Why the World Must Act

The threat posed by UNRWA extends far beyond Israeli borders. By perpetuating — rather than resolving — Palestinian refugee status across four generations, UNRWA has become the single most powerful institutional force sustaining the fantasy of a mass "return" to Israel that would end the Jewish state. By employing Hamas operatives as schoolteachers, the agency has industrialized the radicalization of Palestinian children into a permanent cycle of terror and war. By providing physical infrastructure that Hamas converted into weapons depots and tunnel networks, UNRWA has directly cost Israeli and Palestinian lives alike.

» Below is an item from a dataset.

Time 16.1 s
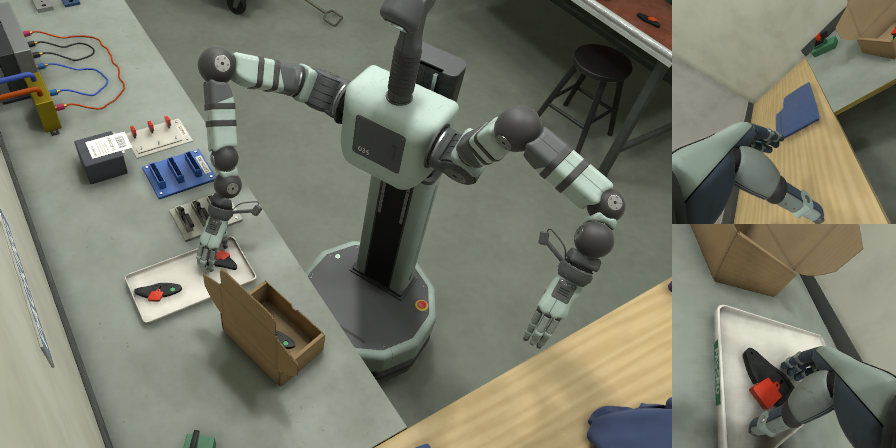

The Israeli Knesset's October 2024 decision to ban UNRWA from operating on Israeli territory was not an act of hostility toward humanitarian aid — it was a necessary act of self-defense by a democratic state against an organization that can no longer credibly claim neutrality. Western governments that continue to fund UNRWA without fundamental structural reform are, whether intentionally or not, underwriting the organizational backbone of Hamas's civilian control apparatus. As the U.S. State Department under Secretary Rubio has made clear, there is no legitimate role for a Hamas-infiltrated UN agency in building a peaceful, post-war Gaza. The time for quiet reform and cautious diplomacy has long passed. UNRWA must be disbanded and replaced with a genuinely neutral, rigorously vetted international relief mechanism — one that serves Palestinian civilians rather than the terrorist organization that has held them hostage for decades. The security of Israel, the integrity of the international humanitarian system, and the future of the Palestinian people all demand nothing less.